My God he was just delicious and perfect!!! The way he looked at me drove me completely insane. I couldn't even think straight when he would look at me and bite his lip without even realizing that he was doing it.

"But- we can definitely still make out," I said.

He looked at me, bit his lip and threw me on the bed as he got on top of me. Holy smoke!!! I don't know how I was going to control myself from not ripping all his clothes off and having it all, any way I wanted. As we were making out, I slowly slid my hand into his shirt and began to touch his back. At first everything was going great. The way he kissed me, the way his body felt on top of mine, the softness of his lips as he gently kissed me made the hairs on my body stand up. Suddenly as I passed my hands over his body, I felt it. A deep scar across his back on the side where his kidney was. As soon as he felt me touch him there, he jerked his body off of me and adjusted his shirt.

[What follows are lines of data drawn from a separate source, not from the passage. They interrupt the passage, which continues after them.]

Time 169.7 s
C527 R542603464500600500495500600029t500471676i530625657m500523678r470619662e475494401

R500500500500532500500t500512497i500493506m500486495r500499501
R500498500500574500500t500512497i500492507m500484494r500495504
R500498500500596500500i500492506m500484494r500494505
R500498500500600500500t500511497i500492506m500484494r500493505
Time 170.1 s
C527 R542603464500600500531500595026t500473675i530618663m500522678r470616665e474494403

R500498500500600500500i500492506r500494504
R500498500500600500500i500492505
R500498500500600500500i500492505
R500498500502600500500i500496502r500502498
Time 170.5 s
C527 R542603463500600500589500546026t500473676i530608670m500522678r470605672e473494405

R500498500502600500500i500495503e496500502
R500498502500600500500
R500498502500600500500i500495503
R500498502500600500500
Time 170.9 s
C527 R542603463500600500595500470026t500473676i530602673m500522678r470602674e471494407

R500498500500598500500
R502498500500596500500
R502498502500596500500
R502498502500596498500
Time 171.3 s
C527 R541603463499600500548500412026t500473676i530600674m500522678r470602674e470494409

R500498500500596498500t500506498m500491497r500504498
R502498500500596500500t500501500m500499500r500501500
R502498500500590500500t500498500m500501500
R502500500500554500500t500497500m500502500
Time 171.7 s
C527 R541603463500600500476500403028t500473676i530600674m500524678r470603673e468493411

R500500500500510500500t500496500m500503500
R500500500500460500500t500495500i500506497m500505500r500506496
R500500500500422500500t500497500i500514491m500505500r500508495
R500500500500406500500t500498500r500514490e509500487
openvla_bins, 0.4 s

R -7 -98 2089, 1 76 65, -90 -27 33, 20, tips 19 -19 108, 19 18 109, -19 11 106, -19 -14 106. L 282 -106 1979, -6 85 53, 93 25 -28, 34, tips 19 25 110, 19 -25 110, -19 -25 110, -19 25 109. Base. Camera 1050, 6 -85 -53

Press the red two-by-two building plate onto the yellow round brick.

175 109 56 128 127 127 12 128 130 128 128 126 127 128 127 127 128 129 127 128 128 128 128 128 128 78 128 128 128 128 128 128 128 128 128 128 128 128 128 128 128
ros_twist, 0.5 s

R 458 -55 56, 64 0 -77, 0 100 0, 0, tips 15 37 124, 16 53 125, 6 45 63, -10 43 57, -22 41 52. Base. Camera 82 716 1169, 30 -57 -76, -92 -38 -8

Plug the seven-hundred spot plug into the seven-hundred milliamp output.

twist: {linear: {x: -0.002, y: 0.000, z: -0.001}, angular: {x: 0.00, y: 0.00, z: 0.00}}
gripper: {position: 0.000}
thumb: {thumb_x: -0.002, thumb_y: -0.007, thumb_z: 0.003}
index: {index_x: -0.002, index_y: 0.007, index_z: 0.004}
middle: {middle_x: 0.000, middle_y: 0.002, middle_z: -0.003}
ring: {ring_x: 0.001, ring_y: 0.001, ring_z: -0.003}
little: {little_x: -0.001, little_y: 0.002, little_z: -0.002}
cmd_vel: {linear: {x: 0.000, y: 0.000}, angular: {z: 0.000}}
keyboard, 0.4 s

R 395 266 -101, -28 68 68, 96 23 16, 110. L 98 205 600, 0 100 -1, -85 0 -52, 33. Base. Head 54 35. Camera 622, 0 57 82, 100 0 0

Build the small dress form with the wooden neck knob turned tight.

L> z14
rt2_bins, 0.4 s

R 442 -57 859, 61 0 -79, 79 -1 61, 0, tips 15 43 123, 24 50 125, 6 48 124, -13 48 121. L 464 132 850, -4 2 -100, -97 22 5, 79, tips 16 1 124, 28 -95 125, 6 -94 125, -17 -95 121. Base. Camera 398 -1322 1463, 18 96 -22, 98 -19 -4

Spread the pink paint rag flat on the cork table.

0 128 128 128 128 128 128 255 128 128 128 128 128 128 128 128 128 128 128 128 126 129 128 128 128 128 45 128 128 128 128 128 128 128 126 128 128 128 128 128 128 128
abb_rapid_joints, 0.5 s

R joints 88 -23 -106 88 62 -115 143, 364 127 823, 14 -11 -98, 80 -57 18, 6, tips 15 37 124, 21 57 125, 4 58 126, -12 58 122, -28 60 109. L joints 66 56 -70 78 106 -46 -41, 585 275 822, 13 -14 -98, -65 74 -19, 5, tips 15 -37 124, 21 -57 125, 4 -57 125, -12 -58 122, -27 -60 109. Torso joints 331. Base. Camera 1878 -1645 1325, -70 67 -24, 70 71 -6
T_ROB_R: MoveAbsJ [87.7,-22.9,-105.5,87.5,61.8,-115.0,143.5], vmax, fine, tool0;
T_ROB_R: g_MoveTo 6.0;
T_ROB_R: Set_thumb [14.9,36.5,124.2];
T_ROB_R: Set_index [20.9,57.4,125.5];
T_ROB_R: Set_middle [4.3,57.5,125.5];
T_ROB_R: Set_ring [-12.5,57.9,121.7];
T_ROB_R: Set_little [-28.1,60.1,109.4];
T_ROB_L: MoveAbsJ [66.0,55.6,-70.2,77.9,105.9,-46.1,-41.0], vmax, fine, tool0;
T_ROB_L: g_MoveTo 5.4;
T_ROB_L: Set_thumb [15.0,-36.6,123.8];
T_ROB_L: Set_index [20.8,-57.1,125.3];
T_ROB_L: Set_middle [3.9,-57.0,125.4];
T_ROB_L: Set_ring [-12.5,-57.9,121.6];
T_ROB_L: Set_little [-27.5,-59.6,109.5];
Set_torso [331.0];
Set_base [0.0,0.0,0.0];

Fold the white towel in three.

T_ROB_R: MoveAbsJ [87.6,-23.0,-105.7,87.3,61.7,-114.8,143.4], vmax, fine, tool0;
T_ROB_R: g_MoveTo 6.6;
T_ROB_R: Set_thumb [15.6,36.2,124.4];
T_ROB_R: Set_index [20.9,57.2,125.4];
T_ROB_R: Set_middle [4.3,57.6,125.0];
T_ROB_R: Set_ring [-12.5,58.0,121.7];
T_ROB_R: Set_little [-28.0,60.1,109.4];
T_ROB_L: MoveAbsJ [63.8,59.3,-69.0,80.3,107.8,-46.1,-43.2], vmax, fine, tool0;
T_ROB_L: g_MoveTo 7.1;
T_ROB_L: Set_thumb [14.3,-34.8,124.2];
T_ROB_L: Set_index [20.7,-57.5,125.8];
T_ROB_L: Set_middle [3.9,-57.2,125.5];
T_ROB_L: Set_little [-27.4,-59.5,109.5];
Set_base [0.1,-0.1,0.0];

I looked at him and I could tell that he was embarrassed but also very sad. I didn't know what to say at first because I was shocked and confused as to what had just happened.

"Did they do that to you?" I asked him softly with sadness in my voice almost on the verge of tears.

He didn't even have to say anything, the pain in his eyes told me everything I needed to know. I got up, walked over to him and hugged him. The anger I felt in my veins was something I couldn't even explain. I kept telling myself that Viktor was right and that I needed to let the law and the justice system handle the psychopaths once they were found, but it was in these kinds of situations where I would completely change my mind. All I wanted to do was make them suffer while I tortured them slowly to make sure they felt every inch of pain and misery they had caused to others.

What Jake said next completely broke me.

"I understand if you think it's disgusting and you don't want to look at me or even be with me because of it."

"Jake, look at me! There are not enough scars in this world that would make me feel differently towards you that I already do. There is not a scar that could make me love and care about you any less than I do right now. Don't you ever say that again."

He heard me. I mean he was listening to me but by the look on his face, I could tell that he wasn't convinced. He kept on saying how good looking Evan was. He even said how good looking Viktor was, he believed Silas was way more handsome than he was. But, he clearly wasn't seeing what I was seeing when I looked at him. So, I did what I had to do to make him understand.